Built to withstand wind and shed snow, the town's dwellings consisted mostly of first stories of rough stone and second stories of pine boards or slabs, all roofed with cedar shakes green with moss and white from salt spray. In places the town elders had strewn clam and oyster shells tamped into hardpack, but most streets were mires of black mud studded with ankle-twisting stones. Behind every shop and house ran rickety drying racks hung with fillets of split cod, herring, and hake that jittered and fluttered in the wind and gave the town a distinct odor. Johan's party had taken refuge from the wind in a tavern called the Dandysprat, and to this hostel the mage plodded, sinking in muck at every step.
As the day waned, the tavern grew rowdy with fishermen and loggers celebrating the day's end with ale. Johan had no use for frivolity but stuck to business. Luckily, as ordered, Johan's huntsman waited at an alley, then slunk into it. Johan joined him.
Funneled by nearby buildings, the wind whistled furiously behind the tavern but not enough to carry away the stink of privies and fish. Johan's huntsman pointed out two men lurking under a drying rack in sunset shadows.
No names were exchanged. The men might have been brothers but were not. Everyone in Buzzard's Bay was descended from the same stock: tall, blond, thick-limbed, slow of speech but keen of mind, for the sea didn't forgive fools. Careless clods sank beneath the brine, leaving the clever alive and cautious. These two wore thick quilted jackets and fur hats and vests. The only difference showed in their footwear-the one covered with silver mackerel scales wore sea boots, while the other wore knee-high riding boots. Both their mustaches blew in the breeze.
Muzzy from ale, the huntsman said, "These are the blokes you want, milord.
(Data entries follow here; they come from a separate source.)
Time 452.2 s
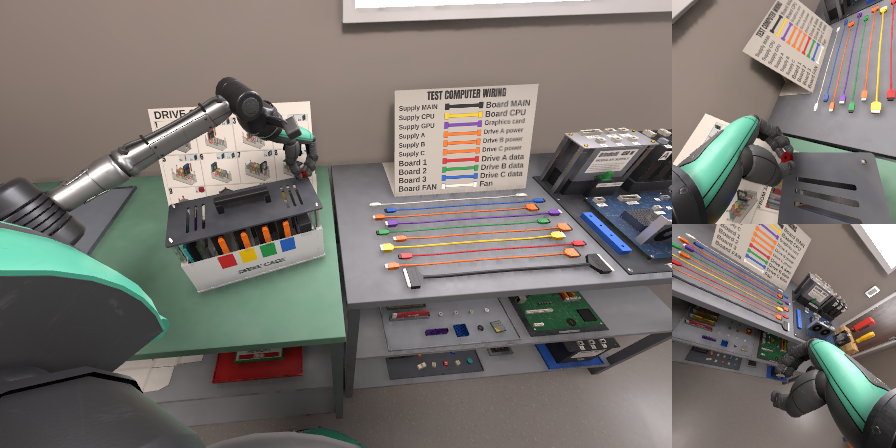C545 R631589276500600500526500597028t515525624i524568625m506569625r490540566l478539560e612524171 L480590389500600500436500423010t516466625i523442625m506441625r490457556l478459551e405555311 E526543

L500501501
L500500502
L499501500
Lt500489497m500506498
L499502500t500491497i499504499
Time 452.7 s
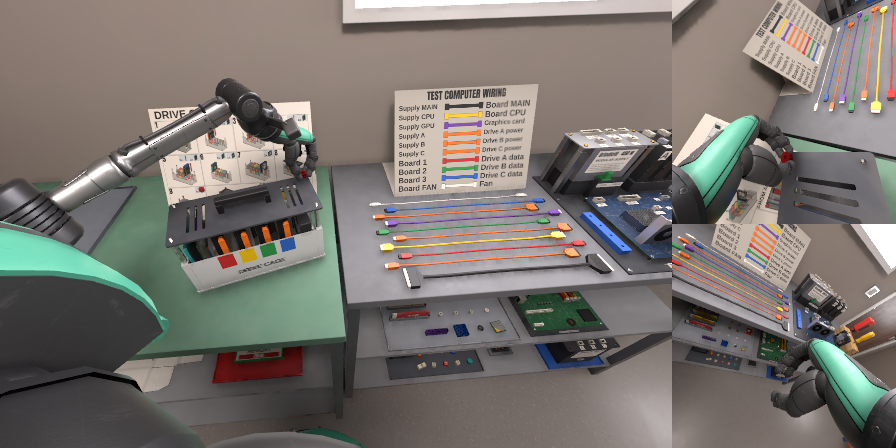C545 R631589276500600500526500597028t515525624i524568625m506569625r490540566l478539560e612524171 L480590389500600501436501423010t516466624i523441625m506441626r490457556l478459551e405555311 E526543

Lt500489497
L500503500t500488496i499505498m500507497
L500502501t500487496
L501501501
One is feared on land and one on sea."
Johan studied the men as if buying cattle. The locals stared back.
Johan asked, "You shan't shrink from an odious task? I can reward smart agents who do a good job but make it look like another's work."
The two coasters nodded. The scale-speckled corsair said, "If you can pay, milord, we can deliver. We're not men to shirk or question. The Drumfish is ready to sail at your whim."
"And my gang's armed and awaiting orders," added the highwayman.
Nodding, the bony mage fished in his pockets and doled out a handful of gold and electrum that made eyes bulge. Immeasurably wealthy, Johan seldom dealt with money, so he never knew its value. He'd only asked his scribe for "enough coin to buy two crews." Hurriedly the assassins split the haul.
Johan also gave a puffy leather pouch to the highwayman. Light as thistledown, it was stoppered with a wooden peg sealed with beeswax.
The mage warned, "It's full, so don't peek until it's needed. Let the contents float downwind into a crowd to rile them."
To the pirate, Johan gave a small nautilus shell lacquered black. The mouth was also stoppered with wax. "If you engage in a sea battle, break the seal and pitch it overside. T'will help you win."